Сюда относятся фундаментальные исследования Михаэлиса, Якобшталя и Брука-Хидака
(Michaelis, Jacobsthal Hidak), а также методы Мейницкого (Meinicki), Сакса-Георги
(Sachs-Georgy), Долда (Dold), Гехта (Hecht), Брука и др. Эти реакции имеют большое
практическое значение как важные дополнения и контролирующие тесты для реакции
связывания комплемента»[145].
Нельзя не упомянуть о множестве модификаций и упрощений реакции Вассермана.
Есть методы, в которых используется не комплемент морской свинки, а комплемент,
содержащийся в человеческой сыворотке, так называемые активные методы: Стерн
(Stem), Ногучи (Noguchi) и др. Есть также методы, в которых не добавляется
гемолитический амбоцептор, в оригинальном методе получаемый из сыворотки
иммунизированного кролика, а используется амбоцептор, находящийсяв сыворотке
здорового человека (Bauer). Мутермильх (Mutermilch) не добавлял ни амбоцептор, ни
комплемент. Еще в одном методе (Sciarra) не добавляется антиген, поскольку
предполагается, что антиген находится в сифилитической крови. Существует также
великое множество модификаций, связанных с методами инактивации сыворотки пациента,
с техникой использования комплемента изготовления вытяжек, гемолизина, со способом
использования кровяных корпускул или формой хранения реагентов, и т. д. Чтобы
оценить размеры лавины, которую вызвала реакция Вассермана, надо заметить, что в
1927 г. Лаубенхаймер (Laubenheimer) называет около 1500 работ на эту тему, хотя он
ограничивается только самыми новыми работами[146]. Если же к этому добавить
малоизвестные работы на различных языках и клинические отчеты, которые не были
полностью учтены Лаубенхаймером, и те, которые были опубликованы до 1927 г., их
число перевалит за 10000. Вряд ли можно назвать много научных специальных проблем,
которым было бы посвящено такое огромное количество опубликованных работ.

ГЛАВА 4
ЭПИСТЕМОЛОГИЧЕСКИЕ РАССУЖДЕНИЯ ОТНОСИТЕЛЬНО ОТКРЫТИЯ РЕАКЦИИ ВАССЕРМАНА

1. ОБЩИЕ ВЫВОДЫ

Чем глубже мы проникаем в какую-нибудь область знания, тем сильнее становится


связь со стилем мышления.
Сравнивая историю понятия сифилиса с историей открытия реакции Вассермана, мы
замечаем, что последняя требует намного больше технических выражений. Для этого
необходима более серьезная подготовка: широкое специальное образование, поскольку
мы здесь довольно далеко уходим из сферы обыденного опыта и вступаем в
специализированный мир науки. Мы также вплотную подходим к субъекту познания (как
индивидуальному, так и коллективному), нам придется также называть большее число
имён. Это обычное явление. Чем глубже мы входим в какую-то область научного знания,
тем теснее становится связь с мыслительным коллективом и тем более непосредственным
контакт с исследователем.

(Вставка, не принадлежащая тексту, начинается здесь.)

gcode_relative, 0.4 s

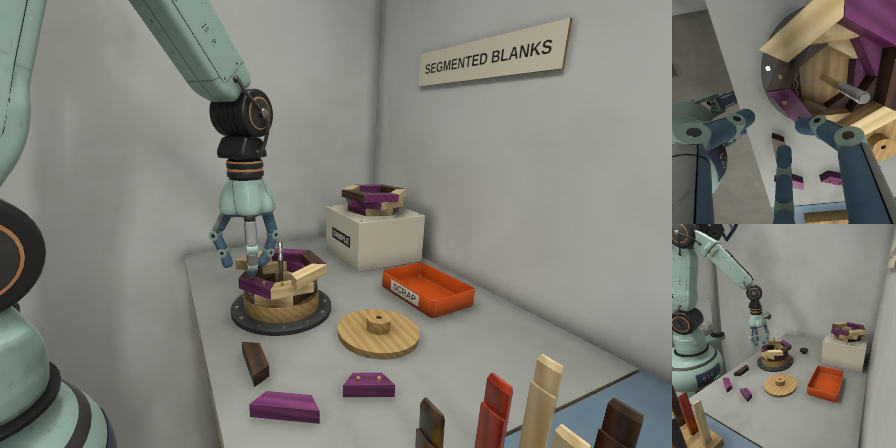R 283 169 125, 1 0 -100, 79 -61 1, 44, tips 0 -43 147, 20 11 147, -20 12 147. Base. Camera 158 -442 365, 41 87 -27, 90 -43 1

Коротко говоря, увеличивается количество активных
элементов познания.
В то же время происходит иной сдвиг: растет число пассивных отношений,
связывающих каждый активный элемент знания с соответствующим пассивным элементом,
необходимо вытекающим из предыдущего. Мы уже назвали ранее несколько таких связей,
например, использование спирта для приготовления вытяжек есть активный элемент
науки, тогда как эффективность таких вытяжек — это пассивный элемент, необходимо
вытекающий из подобных действий.
То же самое можно сказать о других областях знания. Например, в истории
развития знаний о химических элементах можно выделить две фазы: преднаучную и фазу
научной химии. В каждой из этих фаз имеют место как активные, так и пассивные
элементы знания.
Сами понятия атома и химического элемента можно вывести из исторических и
коллективно-мыслительных характеристик: они, так сказать, являются продуктами
коллективного воображения. Но тот факт, что эти понятия имеют эффективное
применение в химии, — обстоятельство, которое не зависит от индивидуального
познающего субъекта. То, что атомный вес кислорода равен 16, — это устанавливается
в соответствии с определенным и почти произвольным соглашением. Но если атомный вес
кислорода равен 16, то атомный вес водорода необходимо равен 1,008. Таким образом,
соотношение этих двух атомных весов является пассивным элементом научного знания.
Я хотел бы подчеркнуть, что в первой фазе истории развития химического знания
количество как пассивных, так и активных элементов меньше, чем во второй. Во всяком
суждении, в любом химическом законе есть пассивная и активная части. Чем глубже
наука входит в какую-либо область знания, тем больше элементов обеих частей, хотя,
на первый взгляд можно было бы предположить, что возрастает только пассивная часть.
Теперь мы можем определить научный факт как понятийную структуру
(Begriffsrelation), соответствующую стилю мышления, которую можно изучать с
исторической, индивидуальнои коллективно-психологической точек зрения, но которую
нельзя полностью реконструировать на основании только такого подхода. Здесь мы
встречаемся с феноменом неразрывной связи между активной и пассивной частями
знания, а также с тем, что обе эти части возрастают вместе с нарастанием количества
фактов.
Следует к тому же отметить, что чем более разработана какая-то область знания,
чем более она развита, тем меньше в ней наблюдается различий во мнениях. В истории
понятия сифилиса мы встречаемся с весьма различными мнениями, тогда как в истории
реакции Вассермана это многообразие значительно сокращается и становится еще меньше
к тому времени, когда работа над реакцией подходит к концу. Если продолжить наше
сравнение с постоянно флуктуирующей сетью, здесь как бы увеличивается число узловых
точек и уменьшается пустое пространство, т. е. свободное течение мысли встречает
больше сопротивления и ограничивается. Это очень важно, хотя применимо скорее к
анализу заблуждения, чем к анализу фактов.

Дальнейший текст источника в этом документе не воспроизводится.